説明: SCP-574-JPは[編集済]社製の油圧シャベルで、視認1した人物に対してSCP-574-JPをハシビロコウ(Balaeniceps rex)として認識させます2。この時知覚されるハシビロコウは、少なくとも生命活動を維持しているように観測されます。この影響はクラスA認識補正処理によって防止することが可能です。

SCP-574-JPの動作や外装の変化はハシビロコウに連動して影響が出ます。例としてSCP-574-JPを停止している場合はハシビロコウは直立不動のまま動きませんが、エンジンをかけた場合は周囲を警戒する素振りを見せます。逆にハシビロコウの動作に対してSCP-574-JP側の該当する変化が確認されていないケースも確認されています。詳細は補遺を参照してください。

SCP-574-JPは201█/8/10、石川県██町で、「工事現場に見慣れない鳥がいる」という警察への通報に注目した財団エージェントによって発見されました。発見時のSCP-574-JPは同エージェントチームによって回収され、SCP-574-JPを所有していた石川産業株式会社に対しては同型の油圧シャベルとすり替える事で対処済みです。

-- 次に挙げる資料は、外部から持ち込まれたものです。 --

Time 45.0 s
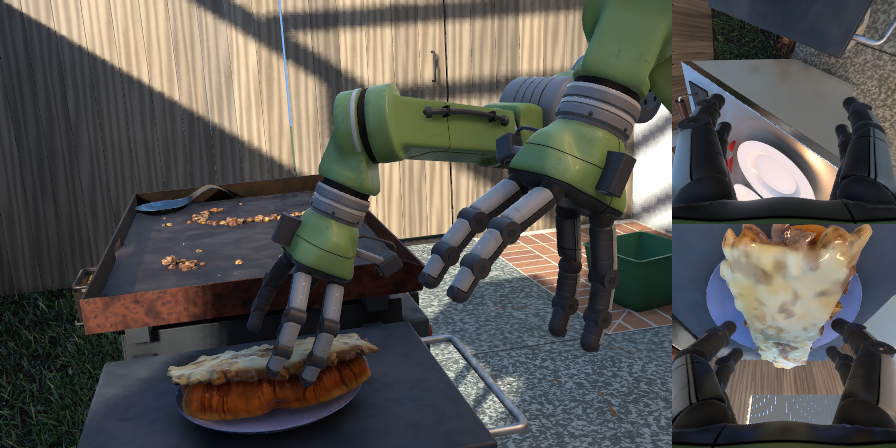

また、SCP-574-JPの座席には白いインクで「Until feathers cover the ground/from Invisible Crow」と書かれており、この文章が書かれた時期や筆記者の身元、およびSCP-574-JPが現在の異常性を発現した原因、時期に関しては現在調査中です。

補遺: 以下の表はSCP-574-JPの状態の変化とそれに連動したハシビロコウの状態のリストになります。


 
201█/9/3 追記1: ハシビロコウの行動に関する報告
SCP-574-JPのエンジンが停止状態であったにも関わらず、ハシビロコウがその場で踊るような行動を見せました。通常のハシビロコウには見られない動作ですが、目撃した職員はこれを一般的なハシビロコウが行う求愛行動であると認識していました。この異常行動の同時刻に同じサイトで行われていた[編集済]実験との関連性が見出されています。
当事案を受け、高山博士よりSCP-574-JPのオブジェクトクラスの変更が提案されました。

201█/9/29 追記2: SCP-574-JPの一時的消失に関する報告
11:30頃、SCP-574-JPが約3分の間、収容庫から消失していた事が判明しました。また同日、同サイトの食堂からサンマ3尾が職員の目前で消失する事案が発生しており、SCP-574-JP消失との関係を調査中です。消失したサンマの行方は不明です。
当事案の後、SCP-574-JPが一時的に消失する前のハシビロコウの姿と比較して、SCP-574-JPに関わった職員の8割が事案後のハシビロコウは「以前より元気に見える」「健康的に見える」と述べています。

201█/10/3 追記3: ハシビロコウの行動(産卵イベント)に関する報告
ハシビロコウの足元に卵のように見える存在が4個出現した事が確認されました。目測で長径約85mm、短径約55mmであり、一般的なハシビロコウの卵とほぼ同程度の大きさです。しかし物理的な接触が行えず、SCP-574-JPの状態に変化は確認されていません。
201█/10/4、これらの卵状の存在は消失しました。現在これらの異常行動による影響の調査、およびSCP-574-JPのオブジェクトクラスの暫定的な変更が行われています。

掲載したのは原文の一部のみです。